Даже отец, заглянув почти через полвека после Октябрьской революции в родную деревню Калиновку на Курщине и не сумев объяснить своей старой тетке, какой он пост занимает в Москве, что такое первый секретарь ЦК КПСС, произнес: «Ну, это что-то вроде царя!» Старушка радостно закивала головой и стала гладить отца по руке.
Еще через полвека первый посткоммунистический всенародно избранный российский президент Борис Ельцин расплывался в самодовольной улыбке, когда окружающие величали его «царем Борисом».
Не только Россия и Китай, но малые страны переиначивали коммунистическую теорию под себя. Корейский социализм имеет очень мало общего с российским и китайским, но зато очень похож на южнокорейскую «демократию». Кубинский же повторяет все извивы центральноамериканских диктатур. Точно то же самое можно сказать и о европейских социализмах: от венгерского и чешского до шведского и датского. Так уж все устроено на земле.
Неудивительно, что геополитические реалии советско-китайских отношений взяли верх над интернационализмом и пролетарской солидарностью. Доклад Хрущева на ХХ съезде только ускорил этот процесс, придал ему личностную окраску столкновения не только двух «монархий», но и «монархов».

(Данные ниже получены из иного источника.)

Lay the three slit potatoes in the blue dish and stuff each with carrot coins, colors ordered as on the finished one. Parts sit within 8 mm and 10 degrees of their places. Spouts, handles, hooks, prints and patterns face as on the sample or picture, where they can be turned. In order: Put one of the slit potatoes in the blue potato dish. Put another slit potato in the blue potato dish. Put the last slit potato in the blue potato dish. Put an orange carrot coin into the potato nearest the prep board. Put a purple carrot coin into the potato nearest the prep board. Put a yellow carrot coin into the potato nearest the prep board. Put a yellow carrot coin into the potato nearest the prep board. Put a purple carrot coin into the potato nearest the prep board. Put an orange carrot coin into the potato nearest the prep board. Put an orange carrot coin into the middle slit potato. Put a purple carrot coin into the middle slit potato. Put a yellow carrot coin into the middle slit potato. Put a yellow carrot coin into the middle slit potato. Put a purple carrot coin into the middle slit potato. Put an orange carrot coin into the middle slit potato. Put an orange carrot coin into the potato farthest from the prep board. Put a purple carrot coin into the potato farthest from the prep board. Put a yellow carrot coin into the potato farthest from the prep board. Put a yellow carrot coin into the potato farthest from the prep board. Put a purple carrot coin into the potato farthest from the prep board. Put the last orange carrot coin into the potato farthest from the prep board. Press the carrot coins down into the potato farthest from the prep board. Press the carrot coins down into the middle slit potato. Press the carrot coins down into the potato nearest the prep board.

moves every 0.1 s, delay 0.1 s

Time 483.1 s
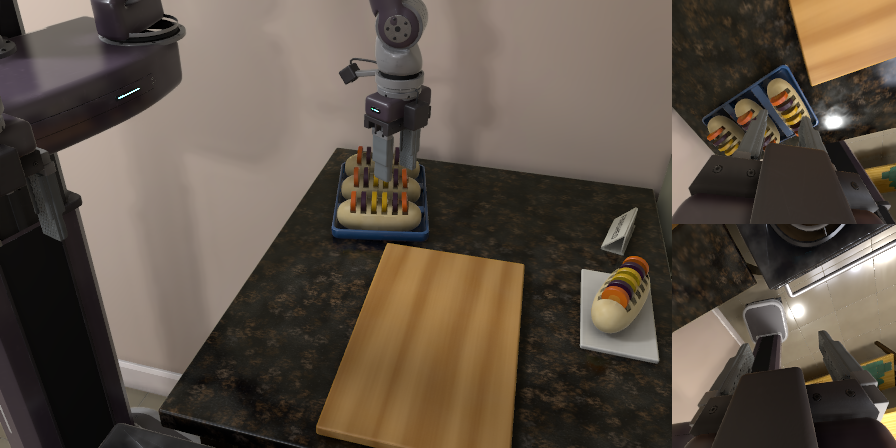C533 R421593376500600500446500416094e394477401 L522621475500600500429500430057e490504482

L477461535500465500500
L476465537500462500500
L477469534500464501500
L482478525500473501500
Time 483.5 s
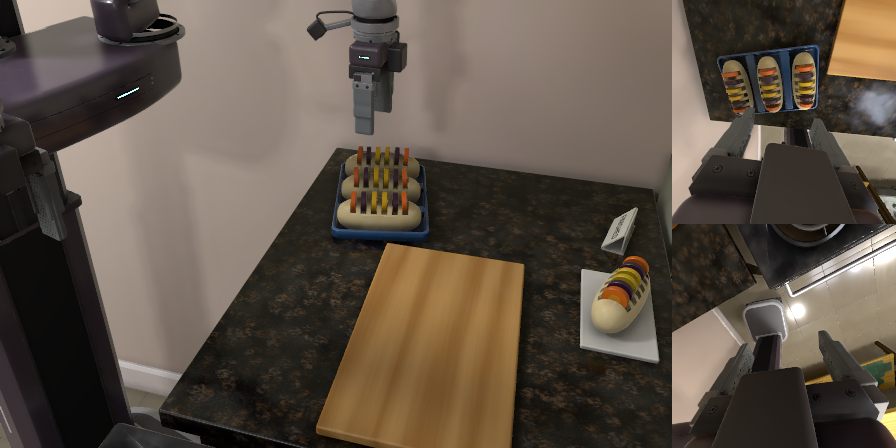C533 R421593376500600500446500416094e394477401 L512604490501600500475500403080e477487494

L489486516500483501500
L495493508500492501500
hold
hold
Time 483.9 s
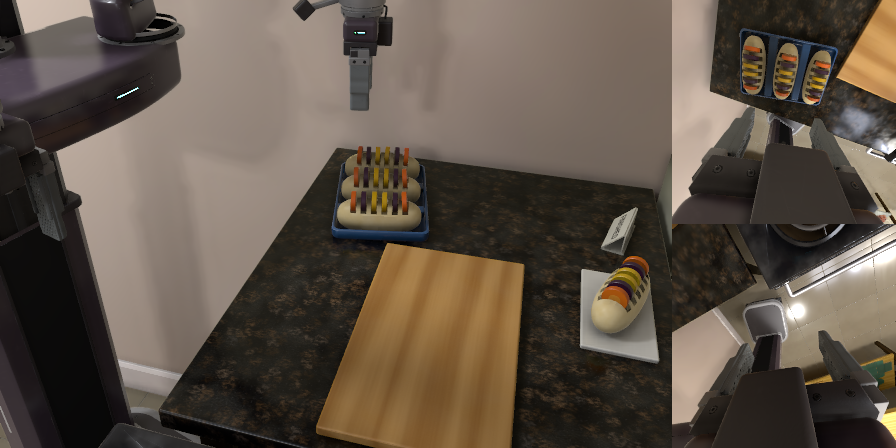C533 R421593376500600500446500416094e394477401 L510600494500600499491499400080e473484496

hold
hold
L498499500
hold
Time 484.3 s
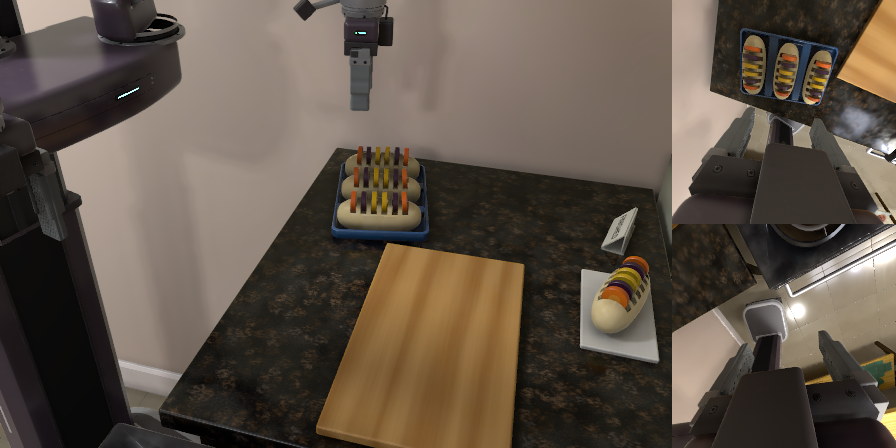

Одни считают «секретный» доклад главным и чуть ли не единственным достижением Хрущева, подвигом, другие сомневаются, стоило ли вообще развенчивать Сталина. Пусть бы он оставался объектом поклонения для тех, кто пожелает ему поклоняться. Третьи искренне и истово оплакивают своего хозяина, люто возненавидели Хрущева, посмевшего покуситься на их божество. К ним относится и множество людей, кого разоблачение тирана затронуло лично, и не просто лично, а еще и шкурно. «Свято место пусто не бывает», места арестованных и казненных Сталиным партийных функционеров, генералов, инженеров, писателей, композиторов, спортсменов заняли новые люди. Они составили сталинскую военную, бюрократическую, интеллигентскую элиту. И вот оказалось, что премии, награды, заслуженные и незаслуженные, они получили из рук не полубога, а ничтожества, а само их возвышение, пусть и не сопровождавшееся никакими личными подлостями, мягко говоря, сомнительно. Такие люди отвергают любые, даже самые очевидные преступления Сталина, выискивают, а когда не находят, выдумывают личные мотивы, якобы стоявшие за «секретным» докладом. При этом они учитывают психологию россиян, которые всегда жалеют «обиженных», даже если сам «обиженный» обидел всю страну.